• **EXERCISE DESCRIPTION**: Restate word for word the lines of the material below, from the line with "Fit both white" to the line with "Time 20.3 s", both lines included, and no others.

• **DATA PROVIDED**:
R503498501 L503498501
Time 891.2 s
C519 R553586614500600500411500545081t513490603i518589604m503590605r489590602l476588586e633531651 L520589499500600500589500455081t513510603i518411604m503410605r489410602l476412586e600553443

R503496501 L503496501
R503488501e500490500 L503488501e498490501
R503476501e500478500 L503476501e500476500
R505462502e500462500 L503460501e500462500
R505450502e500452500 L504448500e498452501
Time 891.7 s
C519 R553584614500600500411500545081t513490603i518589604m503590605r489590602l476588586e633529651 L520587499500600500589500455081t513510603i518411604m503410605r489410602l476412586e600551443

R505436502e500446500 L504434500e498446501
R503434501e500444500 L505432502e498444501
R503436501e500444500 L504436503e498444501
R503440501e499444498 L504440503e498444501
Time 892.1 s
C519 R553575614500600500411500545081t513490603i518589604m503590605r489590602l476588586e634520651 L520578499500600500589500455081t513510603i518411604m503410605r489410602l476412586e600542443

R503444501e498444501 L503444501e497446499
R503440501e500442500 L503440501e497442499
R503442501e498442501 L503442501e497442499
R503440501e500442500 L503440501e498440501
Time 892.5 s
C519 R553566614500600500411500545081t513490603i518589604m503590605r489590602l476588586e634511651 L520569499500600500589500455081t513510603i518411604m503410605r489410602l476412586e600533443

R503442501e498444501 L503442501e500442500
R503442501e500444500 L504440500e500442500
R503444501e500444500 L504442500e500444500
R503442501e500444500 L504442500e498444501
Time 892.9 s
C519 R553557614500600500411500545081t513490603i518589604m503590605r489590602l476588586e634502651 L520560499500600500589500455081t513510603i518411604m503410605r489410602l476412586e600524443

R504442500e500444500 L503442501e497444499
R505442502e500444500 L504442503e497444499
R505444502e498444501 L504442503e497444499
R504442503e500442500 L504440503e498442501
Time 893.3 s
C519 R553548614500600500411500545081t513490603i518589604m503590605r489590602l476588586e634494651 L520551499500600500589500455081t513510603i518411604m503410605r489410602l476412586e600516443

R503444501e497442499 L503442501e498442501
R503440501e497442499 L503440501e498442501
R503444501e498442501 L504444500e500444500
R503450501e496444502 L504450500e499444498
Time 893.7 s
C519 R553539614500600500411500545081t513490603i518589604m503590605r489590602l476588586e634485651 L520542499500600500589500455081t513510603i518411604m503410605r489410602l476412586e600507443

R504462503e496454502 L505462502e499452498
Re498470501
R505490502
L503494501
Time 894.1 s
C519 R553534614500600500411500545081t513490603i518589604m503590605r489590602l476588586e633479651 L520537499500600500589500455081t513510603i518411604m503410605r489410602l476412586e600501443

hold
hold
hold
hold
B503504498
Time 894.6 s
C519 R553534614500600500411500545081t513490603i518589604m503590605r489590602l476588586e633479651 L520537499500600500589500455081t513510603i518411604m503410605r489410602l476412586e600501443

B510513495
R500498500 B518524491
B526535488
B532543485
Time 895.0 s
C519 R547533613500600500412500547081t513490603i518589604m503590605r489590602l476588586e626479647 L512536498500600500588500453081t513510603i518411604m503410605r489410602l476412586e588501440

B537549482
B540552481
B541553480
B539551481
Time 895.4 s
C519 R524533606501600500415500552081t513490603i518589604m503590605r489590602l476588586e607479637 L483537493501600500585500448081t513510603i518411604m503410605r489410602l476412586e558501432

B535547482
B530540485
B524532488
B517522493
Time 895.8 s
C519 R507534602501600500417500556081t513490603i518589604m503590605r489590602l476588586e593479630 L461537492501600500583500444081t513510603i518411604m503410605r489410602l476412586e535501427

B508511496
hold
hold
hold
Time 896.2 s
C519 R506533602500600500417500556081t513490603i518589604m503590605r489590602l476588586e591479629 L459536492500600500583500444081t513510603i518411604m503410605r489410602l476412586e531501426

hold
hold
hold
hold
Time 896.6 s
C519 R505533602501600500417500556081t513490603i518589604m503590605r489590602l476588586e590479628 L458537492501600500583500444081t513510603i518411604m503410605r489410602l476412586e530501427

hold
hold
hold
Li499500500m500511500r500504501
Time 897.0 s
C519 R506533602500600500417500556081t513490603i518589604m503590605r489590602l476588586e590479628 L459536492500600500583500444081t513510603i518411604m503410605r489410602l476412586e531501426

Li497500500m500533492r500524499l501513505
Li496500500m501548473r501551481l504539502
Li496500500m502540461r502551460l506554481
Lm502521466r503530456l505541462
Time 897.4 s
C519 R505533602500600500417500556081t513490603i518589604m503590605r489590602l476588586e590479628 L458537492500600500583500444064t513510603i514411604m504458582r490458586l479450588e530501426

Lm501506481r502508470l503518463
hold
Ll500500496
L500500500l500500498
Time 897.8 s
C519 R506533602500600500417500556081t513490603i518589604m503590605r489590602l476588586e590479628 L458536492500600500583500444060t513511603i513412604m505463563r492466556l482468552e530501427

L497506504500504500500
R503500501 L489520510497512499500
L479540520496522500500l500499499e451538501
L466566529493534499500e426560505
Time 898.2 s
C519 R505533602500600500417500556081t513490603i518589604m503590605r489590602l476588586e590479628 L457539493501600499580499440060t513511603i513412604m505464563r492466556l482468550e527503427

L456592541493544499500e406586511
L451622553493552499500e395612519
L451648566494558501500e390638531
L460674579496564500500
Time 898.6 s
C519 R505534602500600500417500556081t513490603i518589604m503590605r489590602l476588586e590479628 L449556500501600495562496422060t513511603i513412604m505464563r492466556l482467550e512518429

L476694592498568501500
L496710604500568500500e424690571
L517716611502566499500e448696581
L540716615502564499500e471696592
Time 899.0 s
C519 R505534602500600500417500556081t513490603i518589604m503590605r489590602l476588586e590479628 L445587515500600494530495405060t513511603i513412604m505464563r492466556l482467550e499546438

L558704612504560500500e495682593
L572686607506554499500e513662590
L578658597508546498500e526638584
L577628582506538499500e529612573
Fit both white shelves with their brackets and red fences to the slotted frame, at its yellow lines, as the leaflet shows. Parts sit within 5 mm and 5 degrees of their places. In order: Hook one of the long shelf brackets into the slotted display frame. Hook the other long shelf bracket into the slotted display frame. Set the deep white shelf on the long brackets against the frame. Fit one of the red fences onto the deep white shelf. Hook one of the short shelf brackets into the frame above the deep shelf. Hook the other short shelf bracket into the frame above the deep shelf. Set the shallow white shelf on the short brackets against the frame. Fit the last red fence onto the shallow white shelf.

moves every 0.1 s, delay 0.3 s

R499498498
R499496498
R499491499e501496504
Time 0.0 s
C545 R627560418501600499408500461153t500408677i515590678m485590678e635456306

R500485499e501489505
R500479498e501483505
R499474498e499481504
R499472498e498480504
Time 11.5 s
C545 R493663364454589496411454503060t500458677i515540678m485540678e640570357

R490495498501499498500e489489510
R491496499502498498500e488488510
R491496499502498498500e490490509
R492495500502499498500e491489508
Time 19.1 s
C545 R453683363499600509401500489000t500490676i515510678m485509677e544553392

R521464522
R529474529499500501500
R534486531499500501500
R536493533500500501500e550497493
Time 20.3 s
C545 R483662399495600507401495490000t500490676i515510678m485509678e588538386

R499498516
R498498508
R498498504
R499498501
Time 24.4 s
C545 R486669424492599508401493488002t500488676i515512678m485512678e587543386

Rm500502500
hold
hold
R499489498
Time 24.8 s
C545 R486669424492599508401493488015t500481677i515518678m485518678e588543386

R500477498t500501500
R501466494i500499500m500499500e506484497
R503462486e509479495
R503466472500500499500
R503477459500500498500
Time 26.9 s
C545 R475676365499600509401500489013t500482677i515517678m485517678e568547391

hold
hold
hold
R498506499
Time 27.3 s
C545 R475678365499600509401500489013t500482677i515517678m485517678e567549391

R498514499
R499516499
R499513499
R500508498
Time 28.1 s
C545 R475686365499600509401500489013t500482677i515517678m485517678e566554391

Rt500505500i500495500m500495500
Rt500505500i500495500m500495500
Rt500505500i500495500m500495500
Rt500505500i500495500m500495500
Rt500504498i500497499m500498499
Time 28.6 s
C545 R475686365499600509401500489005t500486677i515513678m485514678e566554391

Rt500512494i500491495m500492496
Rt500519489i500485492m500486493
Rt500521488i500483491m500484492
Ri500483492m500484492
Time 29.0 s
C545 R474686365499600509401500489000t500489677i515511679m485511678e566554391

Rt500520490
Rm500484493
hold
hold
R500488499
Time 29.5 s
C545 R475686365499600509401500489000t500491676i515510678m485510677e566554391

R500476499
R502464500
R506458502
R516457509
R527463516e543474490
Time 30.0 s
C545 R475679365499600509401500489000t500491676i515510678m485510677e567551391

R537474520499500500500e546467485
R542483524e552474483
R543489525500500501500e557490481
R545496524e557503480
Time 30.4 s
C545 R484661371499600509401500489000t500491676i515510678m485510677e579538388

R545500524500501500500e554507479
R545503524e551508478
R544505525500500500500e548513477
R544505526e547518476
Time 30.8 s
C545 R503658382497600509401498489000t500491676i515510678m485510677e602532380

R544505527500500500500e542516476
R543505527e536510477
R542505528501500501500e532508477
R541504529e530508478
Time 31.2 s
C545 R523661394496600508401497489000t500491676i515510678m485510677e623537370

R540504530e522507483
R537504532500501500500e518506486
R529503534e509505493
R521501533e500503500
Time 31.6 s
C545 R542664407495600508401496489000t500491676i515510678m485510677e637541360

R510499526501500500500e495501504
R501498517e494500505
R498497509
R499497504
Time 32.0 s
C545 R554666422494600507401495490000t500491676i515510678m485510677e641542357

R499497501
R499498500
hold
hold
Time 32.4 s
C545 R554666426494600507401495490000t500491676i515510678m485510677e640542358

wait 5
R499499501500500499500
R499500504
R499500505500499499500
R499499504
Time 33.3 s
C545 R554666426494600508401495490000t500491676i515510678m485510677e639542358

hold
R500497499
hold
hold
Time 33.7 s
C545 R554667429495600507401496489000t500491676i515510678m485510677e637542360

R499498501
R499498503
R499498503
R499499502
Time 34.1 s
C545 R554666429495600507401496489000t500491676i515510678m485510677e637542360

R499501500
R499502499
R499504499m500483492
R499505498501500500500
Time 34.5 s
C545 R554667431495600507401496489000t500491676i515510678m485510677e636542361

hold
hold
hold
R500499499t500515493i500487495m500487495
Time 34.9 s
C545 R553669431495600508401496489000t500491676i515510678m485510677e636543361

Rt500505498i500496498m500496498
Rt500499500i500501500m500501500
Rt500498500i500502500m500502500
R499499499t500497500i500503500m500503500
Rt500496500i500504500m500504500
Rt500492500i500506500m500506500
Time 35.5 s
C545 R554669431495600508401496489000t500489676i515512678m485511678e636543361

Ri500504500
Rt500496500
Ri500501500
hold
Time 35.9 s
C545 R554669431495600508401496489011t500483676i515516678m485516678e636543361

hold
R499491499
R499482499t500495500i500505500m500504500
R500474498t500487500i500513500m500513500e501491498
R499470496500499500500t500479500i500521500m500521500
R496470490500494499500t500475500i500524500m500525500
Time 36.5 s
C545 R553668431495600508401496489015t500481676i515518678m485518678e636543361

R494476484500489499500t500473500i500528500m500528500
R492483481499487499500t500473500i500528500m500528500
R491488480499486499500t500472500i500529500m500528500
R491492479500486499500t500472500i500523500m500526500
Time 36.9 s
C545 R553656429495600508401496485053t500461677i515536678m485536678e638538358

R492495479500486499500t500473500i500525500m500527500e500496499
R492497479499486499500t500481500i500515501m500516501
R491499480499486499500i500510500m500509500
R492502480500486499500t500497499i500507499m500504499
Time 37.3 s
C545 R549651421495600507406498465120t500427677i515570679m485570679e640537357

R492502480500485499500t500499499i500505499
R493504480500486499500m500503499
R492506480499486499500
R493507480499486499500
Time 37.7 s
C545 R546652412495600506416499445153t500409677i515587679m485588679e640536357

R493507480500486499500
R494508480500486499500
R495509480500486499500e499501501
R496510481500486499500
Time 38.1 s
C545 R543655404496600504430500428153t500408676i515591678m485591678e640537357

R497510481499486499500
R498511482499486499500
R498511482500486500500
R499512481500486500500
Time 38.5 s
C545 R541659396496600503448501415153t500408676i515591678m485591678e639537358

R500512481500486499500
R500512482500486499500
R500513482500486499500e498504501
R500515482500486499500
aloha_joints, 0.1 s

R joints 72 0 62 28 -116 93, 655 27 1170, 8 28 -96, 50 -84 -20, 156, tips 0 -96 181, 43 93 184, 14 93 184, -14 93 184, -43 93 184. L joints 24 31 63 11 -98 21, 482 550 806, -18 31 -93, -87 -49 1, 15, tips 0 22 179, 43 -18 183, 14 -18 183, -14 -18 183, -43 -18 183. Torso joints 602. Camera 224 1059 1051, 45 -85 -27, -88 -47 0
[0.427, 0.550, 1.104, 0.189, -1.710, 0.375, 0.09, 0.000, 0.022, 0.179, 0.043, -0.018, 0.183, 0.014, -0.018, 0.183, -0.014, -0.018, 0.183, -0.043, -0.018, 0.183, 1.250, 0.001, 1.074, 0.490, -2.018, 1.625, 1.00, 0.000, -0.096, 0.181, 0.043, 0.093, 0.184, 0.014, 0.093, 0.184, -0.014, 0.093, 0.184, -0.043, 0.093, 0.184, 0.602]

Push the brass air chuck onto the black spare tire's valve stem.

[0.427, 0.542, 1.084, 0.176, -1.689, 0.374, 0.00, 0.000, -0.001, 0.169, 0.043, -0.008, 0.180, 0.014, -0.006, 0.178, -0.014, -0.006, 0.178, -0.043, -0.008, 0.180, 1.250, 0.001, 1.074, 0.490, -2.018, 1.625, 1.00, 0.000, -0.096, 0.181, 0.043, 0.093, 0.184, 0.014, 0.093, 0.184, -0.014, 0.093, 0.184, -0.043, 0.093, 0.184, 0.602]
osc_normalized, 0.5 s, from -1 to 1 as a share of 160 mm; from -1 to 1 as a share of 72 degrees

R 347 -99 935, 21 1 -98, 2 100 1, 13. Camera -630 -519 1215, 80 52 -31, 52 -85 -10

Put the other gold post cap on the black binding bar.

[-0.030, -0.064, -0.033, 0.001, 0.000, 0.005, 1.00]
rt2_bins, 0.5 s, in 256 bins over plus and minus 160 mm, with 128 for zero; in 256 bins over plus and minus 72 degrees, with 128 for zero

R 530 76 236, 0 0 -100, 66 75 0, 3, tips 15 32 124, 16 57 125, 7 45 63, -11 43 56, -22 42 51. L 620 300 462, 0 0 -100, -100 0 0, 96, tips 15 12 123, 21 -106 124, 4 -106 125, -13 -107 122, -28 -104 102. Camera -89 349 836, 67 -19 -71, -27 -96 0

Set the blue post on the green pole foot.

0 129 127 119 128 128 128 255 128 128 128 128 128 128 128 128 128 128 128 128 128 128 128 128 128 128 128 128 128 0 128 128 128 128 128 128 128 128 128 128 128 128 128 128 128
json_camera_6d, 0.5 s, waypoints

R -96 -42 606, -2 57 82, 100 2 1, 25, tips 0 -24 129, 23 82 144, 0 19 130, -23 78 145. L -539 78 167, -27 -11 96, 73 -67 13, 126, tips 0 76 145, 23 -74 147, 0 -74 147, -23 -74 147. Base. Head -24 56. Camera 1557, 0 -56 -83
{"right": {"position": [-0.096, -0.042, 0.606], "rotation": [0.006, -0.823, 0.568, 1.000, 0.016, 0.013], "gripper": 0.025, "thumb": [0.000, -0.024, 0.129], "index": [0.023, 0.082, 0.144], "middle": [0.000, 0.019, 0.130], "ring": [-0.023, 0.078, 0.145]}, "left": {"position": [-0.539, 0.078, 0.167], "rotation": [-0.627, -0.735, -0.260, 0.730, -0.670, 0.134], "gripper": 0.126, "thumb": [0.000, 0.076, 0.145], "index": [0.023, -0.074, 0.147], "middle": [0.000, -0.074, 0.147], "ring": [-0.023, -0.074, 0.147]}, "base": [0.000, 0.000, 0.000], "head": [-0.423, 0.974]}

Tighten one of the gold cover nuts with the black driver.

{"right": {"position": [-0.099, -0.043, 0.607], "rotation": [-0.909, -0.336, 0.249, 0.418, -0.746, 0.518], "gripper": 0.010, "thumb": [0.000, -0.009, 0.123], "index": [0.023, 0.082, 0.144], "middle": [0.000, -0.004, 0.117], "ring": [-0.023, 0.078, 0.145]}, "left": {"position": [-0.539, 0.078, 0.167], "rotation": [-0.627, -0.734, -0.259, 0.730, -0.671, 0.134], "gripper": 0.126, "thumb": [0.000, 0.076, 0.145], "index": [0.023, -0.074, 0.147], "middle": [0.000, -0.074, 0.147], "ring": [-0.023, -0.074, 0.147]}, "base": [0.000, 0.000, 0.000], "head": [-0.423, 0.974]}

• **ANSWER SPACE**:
Fit both white shelves with their brackets and red fences to the slotted frame, at its yellow lines, as the leaflet shows. Parts sit within 5 mm and 5 degrees of their places. In order: Hook one of the long shelf brackets into the slotted display frame. Hook the other long shelf bracket into the slotted display frame. Set the deep white shelf on the long brackets against the frame. Fit one of the red fences onto the deep white shelf. Hook one of the short shelf brackets into the frame above the deep shelf. Hook the other short shelf bracket into the frame above the deep shelf. Set the shallow white shelf on the short brackets against the frame. Fit the last red fence onto the shallow white shelf.

moves every 0.1 s, delay 0.3 s

R499498498
R499496498
R499491499e501496504
Time 0.0 s
C545 R627560418501600499408500461153t500408677i515590678m485590678e635456306

R500485499e501489505
R500479498e501483505
R499474498e499481504
R499472498e498480504
Time 11.5 s
C545 R493663364454589496411454503060t500458677i515540678m485540678e640570357

R490495498501499498500e489489510
R491496499502498498500e488488510
R491496499502498498500e490490509
R492495500502499498500e491489508
Time 19.1 s
C545 R453683363499600509401500489000t500490676i515510678m485509677e544553392

R521464522
R529474529499500501500
R534486531499500501500
R536493533500500501500e550497493
Time 20.3 s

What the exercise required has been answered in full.